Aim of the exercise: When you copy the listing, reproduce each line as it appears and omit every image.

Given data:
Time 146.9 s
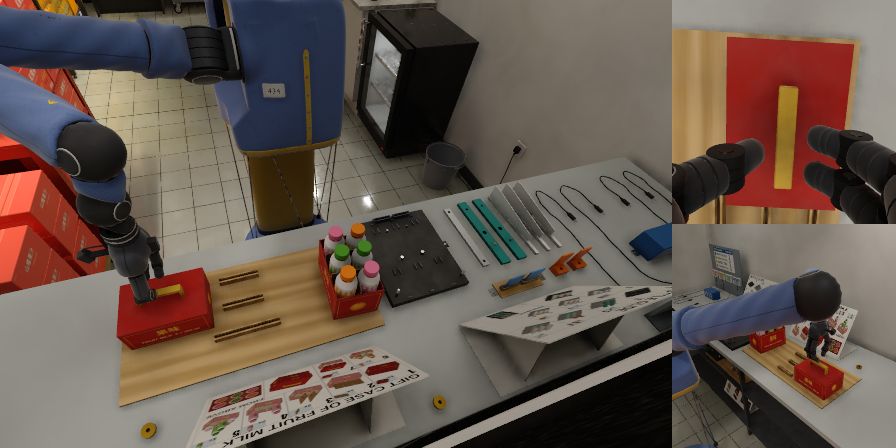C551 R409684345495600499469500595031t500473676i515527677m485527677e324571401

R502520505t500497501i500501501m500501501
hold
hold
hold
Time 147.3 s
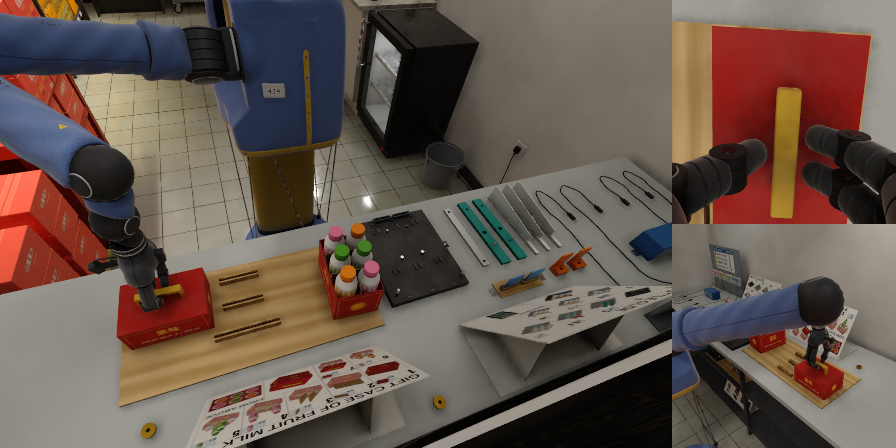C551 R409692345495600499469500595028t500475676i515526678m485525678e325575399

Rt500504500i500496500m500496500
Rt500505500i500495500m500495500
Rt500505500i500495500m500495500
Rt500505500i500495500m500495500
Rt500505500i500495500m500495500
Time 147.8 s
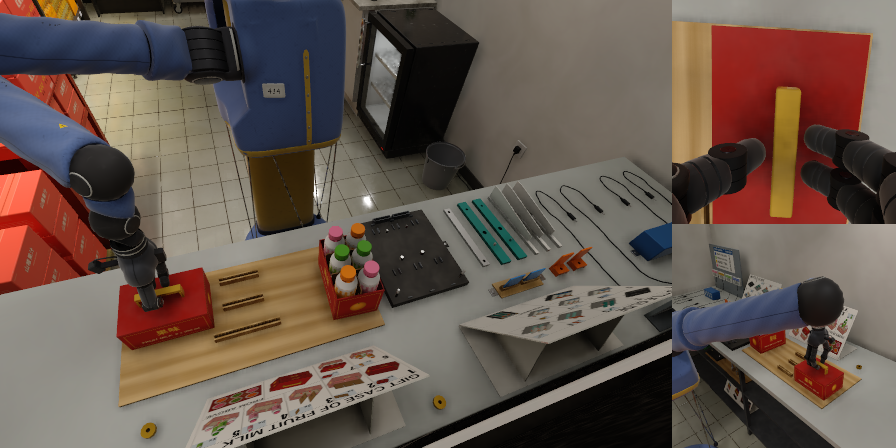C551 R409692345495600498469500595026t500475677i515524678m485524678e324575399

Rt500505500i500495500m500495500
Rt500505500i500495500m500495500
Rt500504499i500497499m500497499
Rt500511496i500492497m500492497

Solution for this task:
Time 146.9 s
C551 R409684345495600499469500595031t500473676i515527677m485527677e324571401

R502520505t500497501i500501501m500501501
hold
hold
hold
Time 147.3 s
C551 R409692345495600499469500595028t500475676i515526678m485525678e325575399

Rt500504500i500496500m500496500
Rt500505500i500495500m500495500
Rt500505500i500495500m500495500
Rt500505500i500495500m500495500
Rt500505500i500495500m500495500
Time 147.8 s
C551 R409692345495600498469500595026t500475677i515524678m485524678e324575399

Rt500505500i500495500m500495500
Rt500505500i500495500m500495500
Rt500504499i500497499m500497499
Rt500511496i500492497m500492497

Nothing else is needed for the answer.